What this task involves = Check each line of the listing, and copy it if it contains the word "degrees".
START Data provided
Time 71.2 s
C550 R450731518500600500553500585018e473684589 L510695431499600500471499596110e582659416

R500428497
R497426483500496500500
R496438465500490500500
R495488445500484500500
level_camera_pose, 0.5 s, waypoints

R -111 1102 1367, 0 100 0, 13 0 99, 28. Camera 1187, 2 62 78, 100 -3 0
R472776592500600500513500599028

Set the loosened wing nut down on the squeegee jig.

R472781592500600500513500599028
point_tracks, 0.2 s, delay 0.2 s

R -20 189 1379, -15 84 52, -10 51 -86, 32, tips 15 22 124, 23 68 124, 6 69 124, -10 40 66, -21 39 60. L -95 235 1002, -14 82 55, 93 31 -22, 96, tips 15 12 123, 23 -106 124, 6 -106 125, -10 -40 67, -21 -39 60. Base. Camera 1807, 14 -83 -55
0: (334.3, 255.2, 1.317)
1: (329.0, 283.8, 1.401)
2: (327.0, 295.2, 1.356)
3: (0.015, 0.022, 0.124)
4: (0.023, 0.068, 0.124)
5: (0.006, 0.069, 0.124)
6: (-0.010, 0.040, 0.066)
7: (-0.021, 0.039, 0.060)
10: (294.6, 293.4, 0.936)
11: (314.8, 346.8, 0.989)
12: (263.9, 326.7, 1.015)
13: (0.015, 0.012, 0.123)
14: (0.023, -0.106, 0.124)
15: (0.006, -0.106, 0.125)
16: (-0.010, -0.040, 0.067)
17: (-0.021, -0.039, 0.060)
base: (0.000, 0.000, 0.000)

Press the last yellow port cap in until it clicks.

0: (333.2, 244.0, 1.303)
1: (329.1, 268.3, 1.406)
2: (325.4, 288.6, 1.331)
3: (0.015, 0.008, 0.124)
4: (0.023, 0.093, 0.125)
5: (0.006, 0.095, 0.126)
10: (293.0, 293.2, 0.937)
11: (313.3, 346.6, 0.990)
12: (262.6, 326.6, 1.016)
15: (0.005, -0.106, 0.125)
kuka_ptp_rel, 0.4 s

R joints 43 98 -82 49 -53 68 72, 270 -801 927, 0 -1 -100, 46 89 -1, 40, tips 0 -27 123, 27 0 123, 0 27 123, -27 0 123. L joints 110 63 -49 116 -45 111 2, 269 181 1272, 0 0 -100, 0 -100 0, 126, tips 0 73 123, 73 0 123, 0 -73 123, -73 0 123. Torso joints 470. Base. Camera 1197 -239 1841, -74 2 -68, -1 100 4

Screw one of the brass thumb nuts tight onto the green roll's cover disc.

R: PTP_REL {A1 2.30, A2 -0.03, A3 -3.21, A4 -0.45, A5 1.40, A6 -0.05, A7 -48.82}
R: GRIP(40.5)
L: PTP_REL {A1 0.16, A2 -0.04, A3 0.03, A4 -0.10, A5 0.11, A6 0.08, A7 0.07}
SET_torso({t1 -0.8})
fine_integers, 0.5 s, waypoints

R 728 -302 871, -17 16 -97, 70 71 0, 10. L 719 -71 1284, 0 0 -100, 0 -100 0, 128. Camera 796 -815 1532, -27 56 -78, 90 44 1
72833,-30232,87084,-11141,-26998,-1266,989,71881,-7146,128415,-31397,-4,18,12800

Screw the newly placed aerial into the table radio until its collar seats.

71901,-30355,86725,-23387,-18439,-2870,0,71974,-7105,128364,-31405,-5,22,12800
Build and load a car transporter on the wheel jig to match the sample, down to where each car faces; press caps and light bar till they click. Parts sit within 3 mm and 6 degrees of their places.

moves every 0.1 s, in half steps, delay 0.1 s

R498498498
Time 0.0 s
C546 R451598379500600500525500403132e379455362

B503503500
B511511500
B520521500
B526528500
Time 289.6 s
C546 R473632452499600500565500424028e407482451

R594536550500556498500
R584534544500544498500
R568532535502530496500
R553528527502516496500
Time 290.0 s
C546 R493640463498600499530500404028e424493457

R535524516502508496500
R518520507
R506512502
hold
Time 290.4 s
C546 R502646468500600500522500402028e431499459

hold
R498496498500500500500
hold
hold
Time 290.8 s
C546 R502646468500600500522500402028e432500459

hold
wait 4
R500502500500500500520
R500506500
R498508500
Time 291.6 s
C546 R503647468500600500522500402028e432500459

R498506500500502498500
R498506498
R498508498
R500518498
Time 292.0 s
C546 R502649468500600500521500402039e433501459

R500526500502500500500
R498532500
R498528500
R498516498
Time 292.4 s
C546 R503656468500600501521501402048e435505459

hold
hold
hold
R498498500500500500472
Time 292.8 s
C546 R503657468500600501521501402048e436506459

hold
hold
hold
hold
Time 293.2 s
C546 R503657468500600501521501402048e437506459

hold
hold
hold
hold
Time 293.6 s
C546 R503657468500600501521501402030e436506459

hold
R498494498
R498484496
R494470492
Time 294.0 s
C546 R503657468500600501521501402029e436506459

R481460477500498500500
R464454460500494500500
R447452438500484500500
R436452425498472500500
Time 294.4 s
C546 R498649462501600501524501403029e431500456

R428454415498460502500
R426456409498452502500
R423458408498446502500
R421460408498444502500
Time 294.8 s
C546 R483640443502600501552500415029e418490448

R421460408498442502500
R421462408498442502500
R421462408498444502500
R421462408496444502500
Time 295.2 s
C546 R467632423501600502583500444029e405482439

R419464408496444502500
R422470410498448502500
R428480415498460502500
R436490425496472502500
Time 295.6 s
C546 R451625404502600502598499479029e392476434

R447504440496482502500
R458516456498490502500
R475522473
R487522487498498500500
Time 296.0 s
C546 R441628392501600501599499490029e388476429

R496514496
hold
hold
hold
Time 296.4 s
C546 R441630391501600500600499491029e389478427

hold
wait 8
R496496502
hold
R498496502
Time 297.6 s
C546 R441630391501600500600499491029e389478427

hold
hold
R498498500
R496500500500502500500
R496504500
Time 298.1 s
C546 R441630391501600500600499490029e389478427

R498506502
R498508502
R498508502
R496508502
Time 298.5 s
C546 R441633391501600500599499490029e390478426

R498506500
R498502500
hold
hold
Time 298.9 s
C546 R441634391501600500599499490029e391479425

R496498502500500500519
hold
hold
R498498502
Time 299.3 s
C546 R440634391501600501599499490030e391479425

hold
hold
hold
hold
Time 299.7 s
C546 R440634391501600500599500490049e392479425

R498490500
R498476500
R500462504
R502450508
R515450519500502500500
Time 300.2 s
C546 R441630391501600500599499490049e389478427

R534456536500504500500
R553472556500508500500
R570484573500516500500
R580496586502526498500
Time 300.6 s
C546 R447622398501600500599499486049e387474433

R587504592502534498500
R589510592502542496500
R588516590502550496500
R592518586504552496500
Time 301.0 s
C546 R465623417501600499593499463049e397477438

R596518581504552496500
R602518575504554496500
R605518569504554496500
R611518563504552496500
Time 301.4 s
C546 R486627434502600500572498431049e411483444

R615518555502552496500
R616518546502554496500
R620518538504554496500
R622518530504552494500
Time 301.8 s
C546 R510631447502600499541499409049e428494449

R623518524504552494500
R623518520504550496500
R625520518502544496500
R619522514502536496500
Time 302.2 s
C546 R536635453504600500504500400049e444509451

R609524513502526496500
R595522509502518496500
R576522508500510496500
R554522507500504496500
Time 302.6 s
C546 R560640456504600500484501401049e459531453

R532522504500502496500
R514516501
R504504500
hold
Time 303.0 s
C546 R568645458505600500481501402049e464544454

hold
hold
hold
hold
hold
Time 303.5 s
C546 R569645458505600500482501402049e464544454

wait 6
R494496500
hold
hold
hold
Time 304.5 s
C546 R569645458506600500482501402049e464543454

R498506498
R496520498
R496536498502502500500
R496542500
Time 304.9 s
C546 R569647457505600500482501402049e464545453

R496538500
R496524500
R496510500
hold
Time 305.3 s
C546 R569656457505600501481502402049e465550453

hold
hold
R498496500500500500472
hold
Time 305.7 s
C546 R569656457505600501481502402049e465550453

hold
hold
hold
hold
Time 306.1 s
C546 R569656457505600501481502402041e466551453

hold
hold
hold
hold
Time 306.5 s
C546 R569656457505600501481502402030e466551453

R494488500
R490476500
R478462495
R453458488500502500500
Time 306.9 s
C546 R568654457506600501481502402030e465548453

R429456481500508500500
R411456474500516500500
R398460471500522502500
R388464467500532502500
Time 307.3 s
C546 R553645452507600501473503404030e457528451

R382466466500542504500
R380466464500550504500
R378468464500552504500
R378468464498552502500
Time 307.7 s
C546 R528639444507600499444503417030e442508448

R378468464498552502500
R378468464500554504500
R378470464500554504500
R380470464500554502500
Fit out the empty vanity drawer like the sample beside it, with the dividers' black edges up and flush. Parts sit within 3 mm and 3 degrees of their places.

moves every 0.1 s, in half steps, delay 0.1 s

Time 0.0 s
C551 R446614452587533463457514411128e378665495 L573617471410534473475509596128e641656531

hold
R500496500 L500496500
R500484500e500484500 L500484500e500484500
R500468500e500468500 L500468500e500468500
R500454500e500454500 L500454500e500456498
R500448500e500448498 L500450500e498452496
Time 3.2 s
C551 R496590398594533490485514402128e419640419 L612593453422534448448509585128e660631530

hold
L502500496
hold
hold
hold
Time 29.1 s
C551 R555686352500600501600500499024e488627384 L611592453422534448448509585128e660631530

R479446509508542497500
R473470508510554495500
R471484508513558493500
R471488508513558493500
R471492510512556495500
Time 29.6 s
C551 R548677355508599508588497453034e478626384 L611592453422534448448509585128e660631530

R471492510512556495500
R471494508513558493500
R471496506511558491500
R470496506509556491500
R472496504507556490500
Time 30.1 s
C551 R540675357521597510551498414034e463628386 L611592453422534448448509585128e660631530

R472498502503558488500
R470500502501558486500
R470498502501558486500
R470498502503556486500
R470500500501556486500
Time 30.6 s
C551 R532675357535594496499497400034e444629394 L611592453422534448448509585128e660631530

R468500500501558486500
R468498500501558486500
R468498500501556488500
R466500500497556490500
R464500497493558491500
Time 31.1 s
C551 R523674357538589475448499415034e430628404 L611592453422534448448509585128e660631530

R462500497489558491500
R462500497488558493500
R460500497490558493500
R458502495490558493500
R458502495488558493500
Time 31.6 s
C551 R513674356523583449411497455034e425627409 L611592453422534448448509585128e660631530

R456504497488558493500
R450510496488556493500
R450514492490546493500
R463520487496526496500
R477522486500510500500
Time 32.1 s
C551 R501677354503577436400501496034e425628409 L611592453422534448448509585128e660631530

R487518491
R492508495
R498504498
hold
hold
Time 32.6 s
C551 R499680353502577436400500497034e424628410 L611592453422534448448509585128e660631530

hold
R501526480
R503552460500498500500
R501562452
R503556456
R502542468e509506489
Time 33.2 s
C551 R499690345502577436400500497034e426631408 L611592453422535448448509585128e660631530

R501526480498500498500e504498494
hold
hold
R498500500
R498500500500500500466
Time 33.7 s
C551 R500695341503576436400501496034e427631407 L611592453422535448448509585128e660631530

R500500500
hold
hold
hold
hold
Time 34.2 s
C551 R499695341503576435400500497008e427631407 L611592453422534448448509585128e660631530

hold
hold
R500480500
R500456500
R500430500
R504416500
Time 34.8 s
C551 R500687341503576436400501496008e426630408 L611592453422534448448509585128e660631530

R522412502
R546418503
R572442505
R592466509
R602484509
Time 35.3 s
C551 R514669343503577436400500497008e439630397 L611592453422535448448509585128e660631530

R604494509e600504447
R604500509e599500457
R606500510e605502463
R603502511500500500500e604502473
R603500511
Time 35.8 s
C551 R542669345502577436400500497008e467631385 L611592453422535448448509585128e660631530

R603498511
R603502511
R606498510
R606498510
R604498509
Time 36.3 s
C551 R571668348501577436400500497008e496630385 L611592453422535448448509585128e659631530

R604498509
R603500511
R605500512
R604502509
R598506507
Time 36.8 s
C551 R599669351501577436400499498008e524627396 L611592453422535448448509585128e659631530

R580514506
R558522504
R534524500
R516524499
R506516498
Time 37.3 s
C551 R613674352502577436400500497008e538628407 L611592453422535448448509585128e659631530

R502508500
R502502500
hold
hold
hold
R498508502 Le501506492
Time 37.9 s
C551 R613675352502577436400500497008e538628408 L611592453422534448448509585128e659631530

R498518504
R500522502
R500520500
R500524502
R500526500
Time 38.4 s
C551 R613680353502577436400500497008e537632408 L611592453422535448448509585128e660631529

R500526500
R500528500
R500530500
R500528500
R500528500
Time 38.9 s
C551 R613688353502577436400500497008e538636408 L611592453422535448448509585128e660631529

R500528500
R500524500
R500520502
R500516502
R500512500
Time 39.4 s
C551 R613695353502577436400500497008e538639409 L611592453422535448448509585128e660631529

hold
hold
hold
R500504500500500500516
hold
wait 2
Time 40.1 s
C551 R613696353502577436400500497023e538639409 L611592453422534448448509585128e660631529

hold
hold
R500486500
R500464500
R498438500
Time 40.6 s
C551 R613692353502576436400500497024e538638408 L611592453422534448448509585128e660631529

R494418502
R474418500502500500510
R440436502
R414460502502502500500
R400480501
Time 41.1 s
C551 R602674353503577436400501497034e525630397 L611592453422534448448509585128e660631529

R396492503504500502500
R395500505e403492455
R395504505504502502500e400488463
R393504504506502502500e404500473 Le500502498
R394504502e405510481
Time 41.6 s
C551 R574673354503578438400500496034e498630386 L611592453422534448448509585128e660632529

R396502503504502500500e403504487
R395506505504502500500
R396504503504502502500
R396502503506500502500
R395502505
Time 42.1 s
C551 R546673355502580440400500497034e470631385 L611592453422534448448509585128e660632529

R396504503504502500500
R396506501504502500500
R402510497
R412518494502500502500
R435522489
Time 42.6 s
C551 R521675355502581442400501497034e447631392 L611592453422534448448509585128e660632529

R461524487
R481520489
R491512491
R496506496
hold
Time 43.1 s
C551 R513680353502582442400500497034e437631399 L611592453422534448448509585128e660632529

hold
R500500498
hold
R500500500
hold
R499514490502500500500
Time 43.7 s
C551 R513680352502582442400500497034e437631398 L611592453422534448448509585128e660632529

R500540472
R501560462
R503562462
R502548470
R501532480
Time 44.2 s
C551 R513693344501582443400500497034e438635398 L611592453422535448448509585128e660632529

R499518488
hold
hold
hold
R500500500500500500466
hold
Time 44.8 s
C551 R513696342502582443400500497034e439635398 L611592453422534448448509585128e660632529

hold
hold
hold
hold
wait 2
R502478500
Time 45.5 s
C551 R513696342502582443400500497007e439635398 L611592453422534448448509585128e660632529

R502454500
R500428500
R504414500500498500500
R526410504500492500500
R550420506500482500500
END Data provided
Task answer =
Build and load a car transporter on the wheel jig to match the sample, down to where each car faces; press caps and light bar till they click. Parts sit within 3 mm and 6 degrees of their places.
Fit out the empty vanity drawer like the sample beside it, with the dividers' black edges up and flush. Parts sit within 3 mm and 3 degrees of their places.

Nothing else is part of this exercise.